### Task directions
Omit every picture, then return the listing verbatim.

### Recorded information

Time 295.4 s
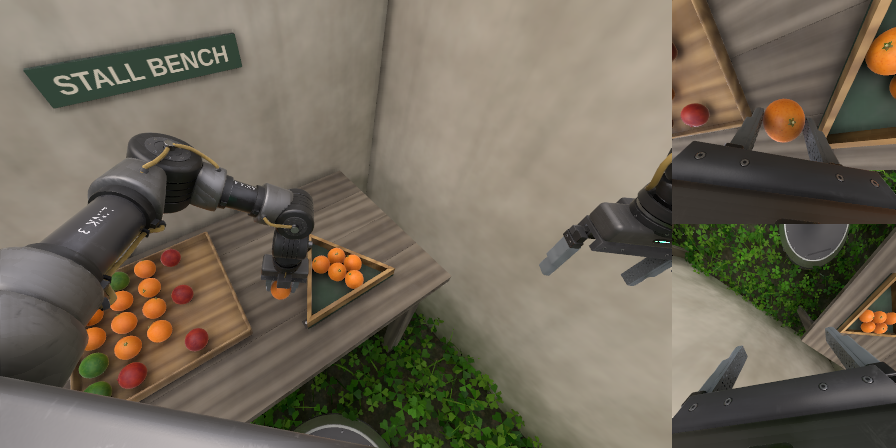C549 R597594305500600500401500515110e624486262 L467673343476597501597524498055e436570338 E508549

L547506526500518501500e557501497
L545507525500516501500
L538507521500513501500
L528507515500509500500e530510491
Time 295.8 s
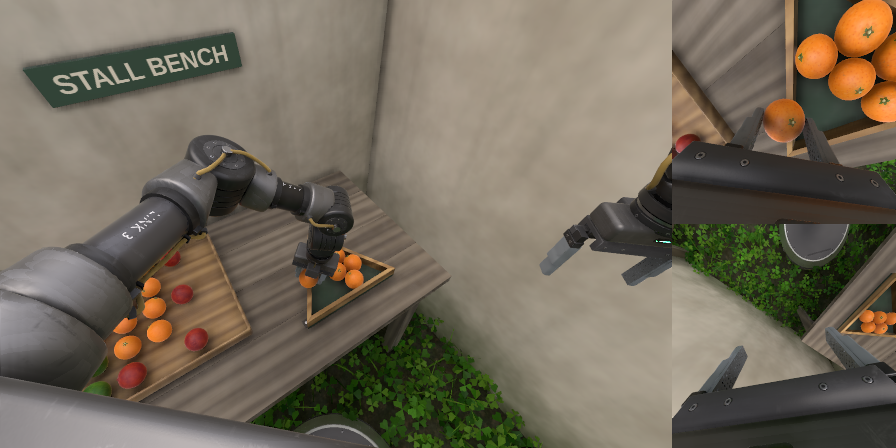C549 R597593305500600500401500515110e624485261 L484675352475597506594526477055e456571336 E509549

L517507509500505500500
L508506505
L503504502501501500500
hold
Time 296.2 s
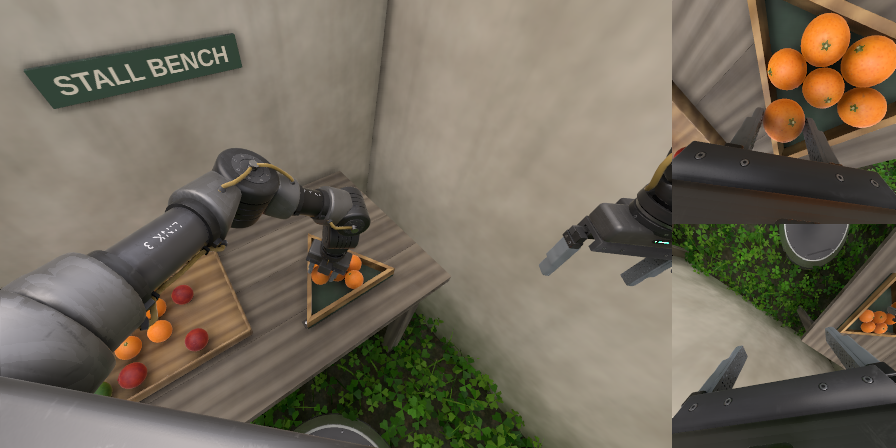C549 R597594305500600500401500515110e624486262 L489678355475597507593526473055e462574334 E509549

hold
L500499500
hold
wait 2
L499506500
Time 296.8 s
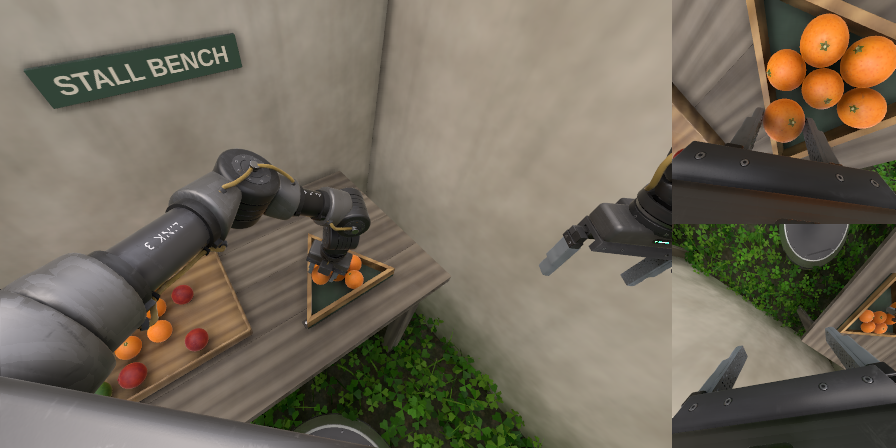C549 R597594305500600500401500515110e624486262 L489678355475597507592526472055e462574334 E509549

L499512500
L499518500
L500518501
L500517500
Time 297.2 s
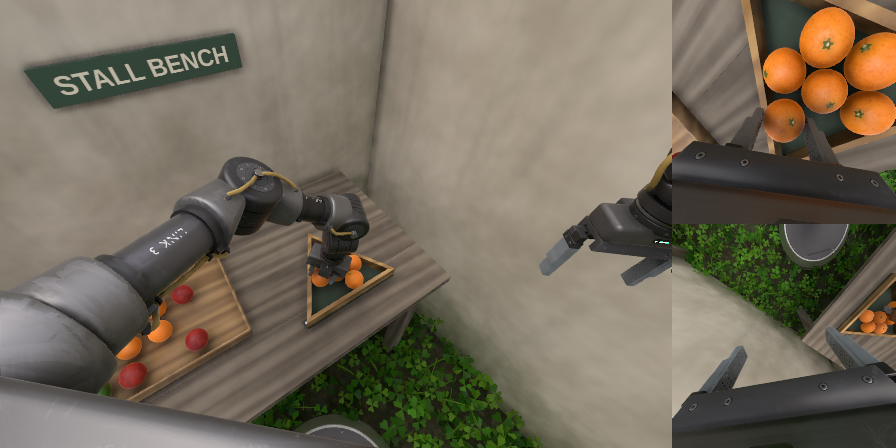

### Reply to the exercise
Time 295.4 s
C549 R597594305500600500401500515110e624486262 L467673343476597501597524498055e436570338 E508549

L547506526500518501500e557501497
L545507525500516501500
L538507521500513501500
L528507515500509500500e530510491
Time 295.8 s
C549 R597593305500600500401500515110e624485261 L484675352475597506594526477055e456571336 E509549

L517507509500505500500
L508506505
L503504502501501500500
hold
Time 296.2 s
C549 R597594305500600500401500515110e624486262 L489678355475597507593526473055e462574334 E509549

hold
L500499500
hold
wait 2
L499506500
Time 296.8 s
C549 R597594305500600500401500515110e624486262 L489678355475597507592526472055e462574334 E509549

L499512500
L499518500
L500518501
L500517500
Time 297.2 s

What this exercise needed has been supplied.